Одиноков его спрашивает: что ты там ищешь, в этой пыли? Сходи лучше в кабак выпей или прокатись с ветерком по Второму Диаметру! Девчонку себе найди, наконец, с ушами на затылке, красавицу с кривыми ножками и с большой железной жопой, чтоб аж припекало в холодную зиму! Нет, не хочет! Вычитал где-то фразу «Человек звучит гордо!» и носится с ней. Откуда взял такую чушь? Гордо звучат слова Королиссимус, Совет Жрецов, Жрец Общей Безопасности. Всё остальное – говно и прах! Какие подземельные гордо звучат, покажи-ка мне их, сынок? Сейчас я их на вшивость проверю! Папа, если не звучат, то всем нам хана, крышка. Мы тогда не люди, а люди там - на Верхней Земле. А вот это, сынок, упадничество и измена Раю! Не хана и не крышка. Есть Королиссимус, есть Совет Жрецов, всё за нас решат, подскажут, посоветуют, накормят, за ручку возьмут, обогреют. Чего залупаться-то? Живи и радуйся, сынок! Славь Королиссимуса и его решения!
Нет, говорит, я лучше наверх сбегу, на Внешнюю Землю, там люди, а здесь нелюди!
Тогда он впервые ударил сына по лицу.

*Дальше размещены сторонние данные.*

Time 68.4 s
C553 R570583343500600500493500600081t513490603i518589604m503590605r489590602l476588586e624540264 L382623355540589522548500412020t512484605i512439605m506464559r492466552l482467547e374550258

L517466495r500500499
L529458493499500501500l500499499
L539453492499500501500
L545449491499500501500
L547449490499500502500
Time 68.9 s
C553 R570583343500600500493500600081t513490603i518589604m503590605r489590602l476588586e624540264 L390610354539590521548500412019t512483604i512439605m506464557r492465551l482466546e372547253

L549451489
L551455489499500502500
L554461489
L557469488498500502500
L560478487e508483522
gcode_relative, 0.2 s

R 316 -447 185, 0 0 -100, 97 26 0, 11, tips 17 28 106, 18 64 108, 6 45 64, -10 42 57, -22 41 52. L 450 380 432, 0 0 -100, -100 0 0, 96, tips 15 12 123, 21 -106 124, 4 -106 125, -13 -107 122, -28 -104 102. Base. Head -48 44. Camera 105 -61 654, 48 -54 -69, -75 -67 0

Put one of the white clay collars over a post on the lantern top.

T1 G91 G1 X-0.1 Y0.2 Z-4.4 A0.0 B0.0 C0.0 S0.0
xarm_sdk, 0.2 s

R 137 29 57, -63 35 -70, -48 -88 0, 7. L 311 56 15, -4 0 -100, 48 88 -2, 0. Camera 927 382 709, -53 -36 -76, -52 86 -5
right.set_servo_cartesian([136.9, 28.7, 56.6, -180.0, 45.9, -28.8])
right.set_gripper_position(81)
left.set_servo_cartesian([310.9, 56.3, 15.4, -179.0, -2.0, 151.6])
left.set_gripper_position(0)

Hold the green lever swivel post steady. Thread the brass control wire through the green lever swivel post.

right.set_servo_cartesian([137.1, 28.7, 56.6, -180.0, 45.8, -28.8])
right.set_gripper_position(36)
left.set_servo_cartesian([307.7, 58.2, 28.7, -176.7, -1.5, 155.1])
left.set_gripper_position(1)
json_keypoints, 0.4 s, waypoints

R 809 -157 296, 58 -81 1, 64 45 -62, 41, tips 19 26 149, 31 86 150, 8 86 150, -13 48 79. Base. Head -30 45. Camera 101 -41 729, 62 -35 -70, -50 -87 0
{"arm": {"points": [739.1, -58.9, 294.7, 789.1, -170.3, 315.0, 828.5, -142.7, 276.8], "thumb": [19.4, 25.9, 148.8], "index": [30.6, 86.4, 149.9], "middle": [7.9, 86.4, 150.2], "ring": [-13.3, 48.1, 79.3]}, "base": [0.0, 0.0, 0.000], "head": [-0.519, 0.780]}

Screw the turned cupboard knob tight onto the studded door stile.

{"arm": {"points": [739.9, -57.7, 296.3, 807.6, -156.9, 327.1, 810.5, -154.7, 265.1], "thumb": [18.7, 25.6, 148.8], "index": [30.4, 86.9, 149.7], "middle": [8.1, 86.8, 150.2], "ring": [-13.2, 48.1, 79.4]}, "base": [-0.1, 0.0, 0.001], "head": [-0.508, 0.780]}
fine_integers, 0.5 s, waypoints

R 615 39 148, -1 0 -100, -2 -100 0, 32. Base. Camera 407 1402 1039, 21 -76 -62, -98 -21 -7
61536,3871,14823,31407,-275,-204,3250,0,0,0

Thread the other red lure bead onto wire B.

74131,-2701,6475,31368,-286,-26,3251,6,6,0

С силой приложился, как учили. Сын кровь сплюнул, дурак ты, говорит, отец и уши у тебя холодные. Не зря мать от тебя ушла, психопата. Иди, целуй в жопу своего Королиссимуса!
Сын потом не разговаривал с ним больше года. Хорошо хоть стихи не пишет. У Королиссимуса к стихам ненависть. Считает, нет ничего страшней рифмованных призывов. Усваиваются легче и помнят их долго. В школах еженедельно проводят конкурсы на лучший стишок. Всех участников награждают поездкой по стране, кормят, поят, селят в гостиницу и через два-три дня все рифмы из детских голов улетучиваются – специальные лазеры прочищают им мозги так, что даже «дважды два – четыре» у тех просто ноль. И сами они – ноль. Табула раса, чистая доска.
Зато из них выходят отличные землекопы и сталевары, мозгов-то нет!
Сын начал было рифмовать: «Яблоки попадали, высохли кусты, дорогая, надо ли так грустить, как ты?». Снял ремень, и порол, порол, порол его по голой жопе, - до крови! В школе, приказал, никаких стихов, говори, не умею, не знаю, ничего не понимаю. Иначе загремишь, сам знаешь, куда. Шкуру снимут!
Молчит, ни слова отцу в ответ!..
Одиноков нажал кнопку лифта и тот тяжело опустился на шестой промежуточный. В прихожей были свалены в кучу куртки, пальто, мотоциклетные шлемы. Опять собрал сынок «мраморную» молодёжь! Слушать запрещённые пукалки, брякалки и дрюкалки, которые привозили с Верхней Земли контрабандой. Сколько раз говорил: не делай этого в доме! Дом ведомственный, кругом же сослуживцы, донесут в два счёта, слетит отец с должности. Пожимает плечами. Но в этот раз в комнате сына было тихо, ни пукалок, ни брякалок. Зато кто-то в тишине нараспев что-то декламировал.
Старший подполковник, тая дыхание, подкрался на цыпочках к двери, приоткрыл её и остолбенел, услышав, как кто-то читает нараспев:
Стоит кабак – дураком-дурак,
Кто туда попал, тот там и пропал.
Шлюхи зацелуют, мозги провернут,
Кошелёчек склюнут, в постель уволокут.
Объятья липкие, губкие душные,
Ну и влип же ты, простодушный.
Радуйся, веселись, получай сифилИс!
Оп-па! На ловца и зверь бежит! Я его по всему Раю ищу, а он у меня в гостях.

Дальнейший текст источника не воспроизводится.